Alan Preston, the former Hearts full-back who now works as a football pundit for BBC Scotland, champions Black, whom he regards as an unfairly maligned individual. “Yes, he kicks people, but he also gets kicked back just as much,” said Preston.

“The thing is he sucks opponents into making challenges that often get them booked and it costs him a fair bit of pain to do that. He’s done a lot of damage to Hibs in recent years and he’s probably the player they’ll want to shackle more than anybody else.”

Black embodies Hearts’ confidence and the feeling of many observers that if they score first - especially if they score early - Hibs’ failure to have their name engraved upon the Scottish Cup since 1902 will be extended for yet another season. Having said that - and despite Sergio’s insistence that his players should address each game, including their final league fixtures, with exactly the same professionalism as they intend to devote to this final - the manager omitted Black (among others) from the team to play Celtic last Sunday, a match which ended in a 5-0 drubbing for Hearts.

It can be taken for granted, therefore, that unless rigor mortis rules Black out of contention on this occasion, he will be snapping about the Hibs midfielders from the moment Craig Thomson blows his whistle.

“I am just going to go in and enjoy it, and play as I play.
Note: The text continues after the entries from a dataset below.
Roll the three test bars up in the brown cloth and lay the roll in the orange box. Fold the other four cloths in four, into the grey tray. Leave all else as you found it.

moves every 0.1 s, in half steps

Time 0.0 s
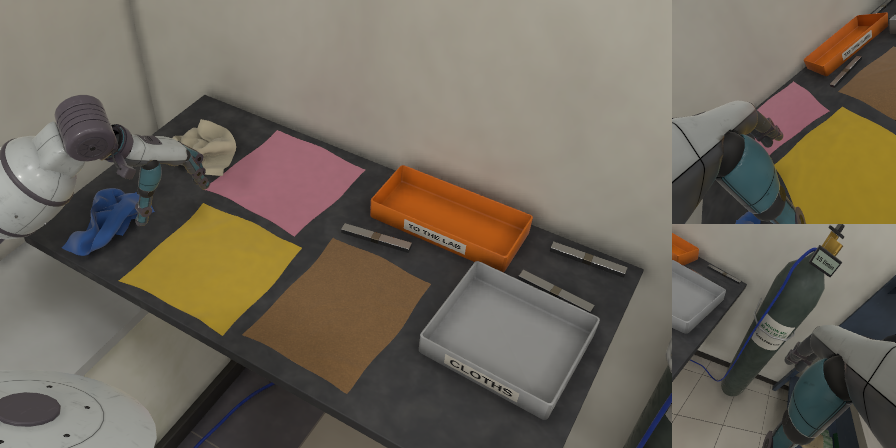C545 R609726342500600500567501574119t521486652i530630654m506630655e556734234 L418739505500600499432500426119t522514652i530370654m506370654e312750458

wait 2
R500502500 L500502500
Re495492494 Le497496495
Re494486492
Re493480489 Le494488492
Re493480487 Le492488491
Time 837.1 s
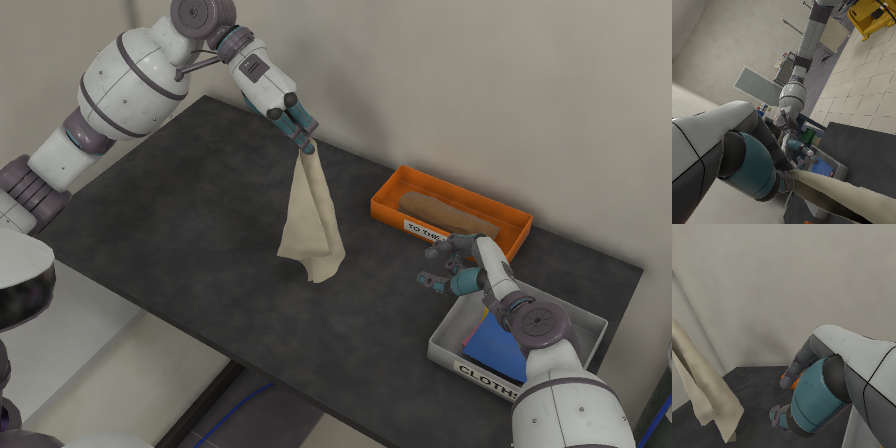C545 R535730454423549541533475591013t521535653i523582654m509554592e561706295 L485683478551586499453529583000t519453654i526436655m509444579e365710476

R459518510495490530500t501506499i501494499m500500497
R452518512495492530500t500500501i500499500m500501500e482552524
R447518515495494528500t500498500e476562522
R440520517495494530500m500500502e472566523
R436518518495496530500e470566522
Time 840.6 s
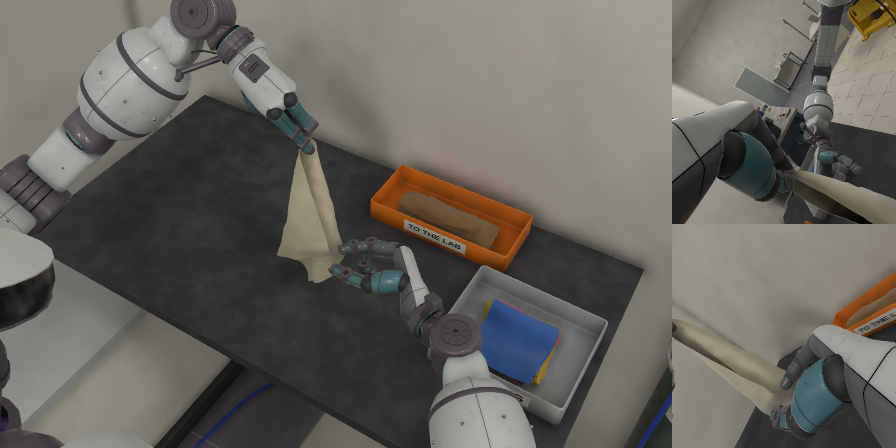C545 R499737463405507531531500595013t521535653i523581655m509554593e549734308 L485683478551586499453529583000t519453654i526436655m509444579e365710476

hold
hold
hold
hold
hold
“Obviously I am going out to win my battle in the middle of the park. If I win my battle then the whole team will do well,” he said, with no hint of false modesty. “I have done it in other derbies. I have got on the ball and played. I set up Craig Beattie’s goal in the last game against Hibs at our place when we beat them 2-0. Hampden is a bigger pitch. They will know our strengths and try and stop that but I am confident in my ability.

“Some say that because it’s a derby, you don’t want to lose. I just don’t think you should look at it that way. You shouldn’t want to lose any game. It’s going to be a massive last game for me, personally.
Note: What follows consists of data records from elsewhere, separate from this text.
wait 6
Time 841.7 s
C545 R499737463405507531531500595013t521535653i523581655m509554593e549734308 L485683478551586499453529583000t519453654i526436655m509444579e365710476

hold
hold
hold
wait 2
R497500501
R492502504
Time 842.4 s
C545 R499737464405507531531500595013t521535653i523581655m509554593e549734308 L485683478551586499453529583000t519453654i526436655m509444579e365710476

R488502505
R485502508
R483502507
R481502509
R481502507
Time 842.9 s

“If I can walk away from the club on a high with the Scottish Cup in the trophy room, that would be up there with the highlights of my career.”

Every player in football would agree that it’s the best way to leave a club - as a winner.”

Cup final stats

Today’s final is the 295th Edinburgh derby. Hearts are out in front with 132 victories to Hibernian’s 76, with 86 of the meetings ending in draws.
This will be the 23rd time the clubs have met in the Scottish Cup. Again, Hearts have the edge, with a 13-9 lead over their city rivals.
Hibs’ last Scottish Cup success against the Jambos came in 1979, when Gordon Rae gave them a 2-1 win in the quarter-final at Easter Road.
Hearts are unbeaten in the last 10 capital clashes, winning seven of them.
Garry O’Connor has scored five goals in 16 games against Hearts, more than the rest of the Hibs squad put together. In fact, Ian Murray is the only other player to have found the net against the boys in maroon – in a 5-1 defeat at Tynecastle on August 11, 2002.
Meanwhile, Paulo Sergio can choose nine players who have scored in Edinburgh derbies; Craig Beattie, Suso Santana, Ryan McGowan, Andy Webster, Rudi Skacel, Stephen Elliott, David Templeton, Andy Driver and Gary Glen.
Hearts beat Gretna in a penalty shoot-out to win the Scottish Cup in 2006. The only other time the final has been decided this way in the 138 years of the competition was in 1990, when Aberdeen beat Celtic 9-8 from the spot following a 0-0 draw.
Hearts are the only team to have won the Scottish Cup after being reduced to 10 men. Paul Hartley was ordered off towards the end of extra-time in the 2006 final. Midfielder Rudi Skacel, who had opened the scoring against Gretna, is the only survivor from that afternoon.